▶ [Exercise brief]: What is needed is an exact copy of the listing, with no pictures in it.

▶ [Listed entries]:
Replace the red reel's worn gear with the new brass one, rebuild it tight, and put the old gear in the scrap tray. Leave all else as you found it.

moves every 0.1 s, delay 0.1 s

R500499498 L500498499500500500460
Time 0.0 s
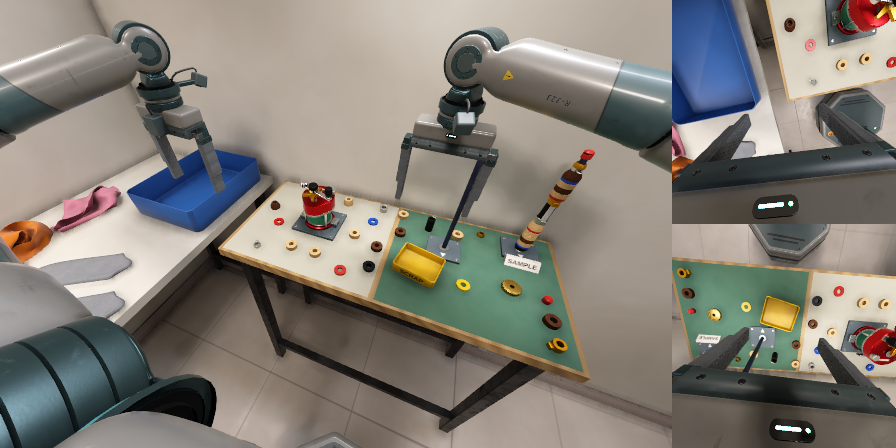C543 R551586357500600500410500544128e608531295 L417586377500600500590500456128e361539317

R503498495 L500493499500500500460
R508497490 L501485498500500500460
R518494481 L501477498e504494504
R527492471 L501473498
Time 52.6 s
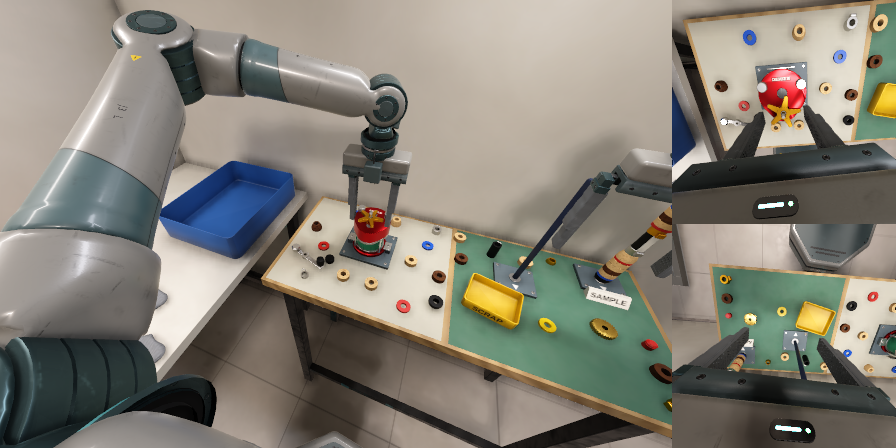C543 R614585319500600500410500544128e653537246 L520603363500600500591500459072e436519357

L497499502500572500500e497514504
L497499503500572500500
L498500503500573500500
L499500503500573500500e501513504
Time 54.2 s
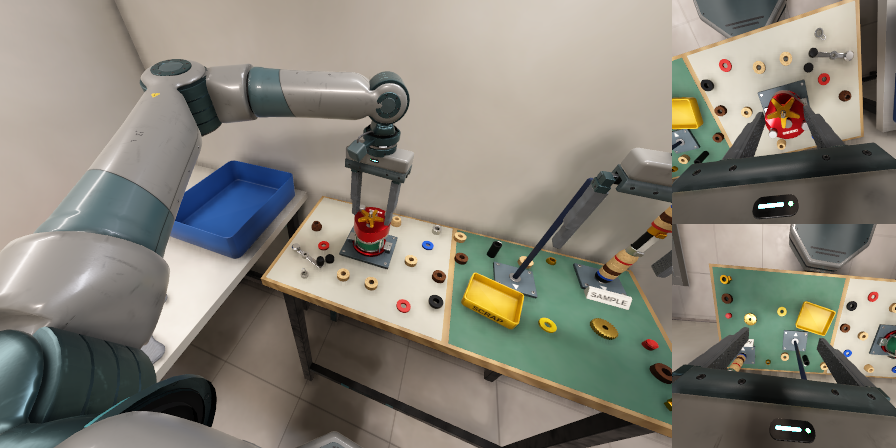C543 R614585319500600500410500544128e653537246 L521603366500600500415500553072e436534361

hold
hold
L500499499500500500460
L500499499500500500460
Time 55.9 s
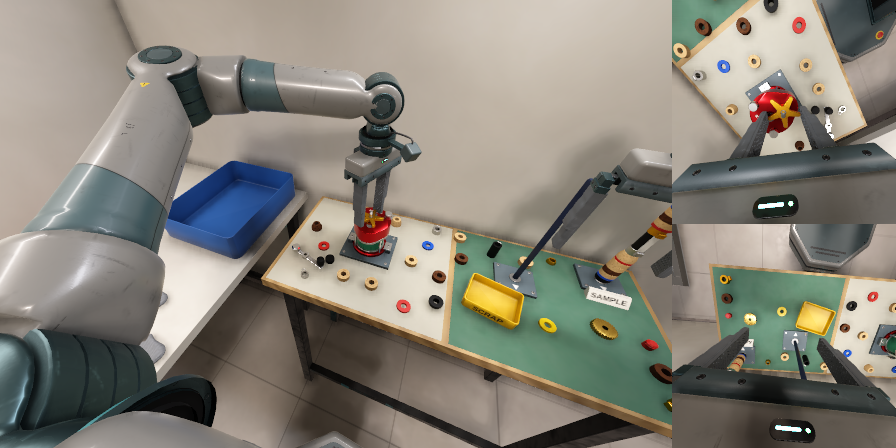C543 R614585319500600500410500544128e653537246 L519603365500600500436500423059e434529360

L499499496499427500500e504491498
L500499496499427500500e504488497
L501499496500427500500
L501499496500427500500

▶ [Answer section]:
Replace the red reel's worn gear with the new brass one, rebuild it tight, and put the old gear in the scrap tray. Leave all else as you found it.

moves every 0.1 s, delay 0.1 s

R500499498 L500498499500500500460
Time 0.0 s
C543 R551586357500600500410500544128e608531295 L417586377500600500590500456128e361539317

R503498495 L500493499500500500460
R508497490 L501485498500500500460
R518494481 L501477498e504494504
R527492471 L501473498
Time 52.6 s
C543 R614585319500600500410500544128e653537246 L520603363500600500591500459072e436519357

L497499502500572500500e497514504
L497499503500572500500
L498500503500573500500
L499500503500573500500e501513504
Time 54.2 s
C543 R614585319500600500410500544128e653537246 L521603366500600500415500553072e436534361

hold
hold
L500499499500500500460
L500499499500500500460
Time 55.9 s
C543 R614585319500600500410500544128e653537246 L519603365500600500436500423059e434529360

L499499496499427500500e504491498
L500499496499427500500e504488497
L501499496500427500500
L501499496500427500500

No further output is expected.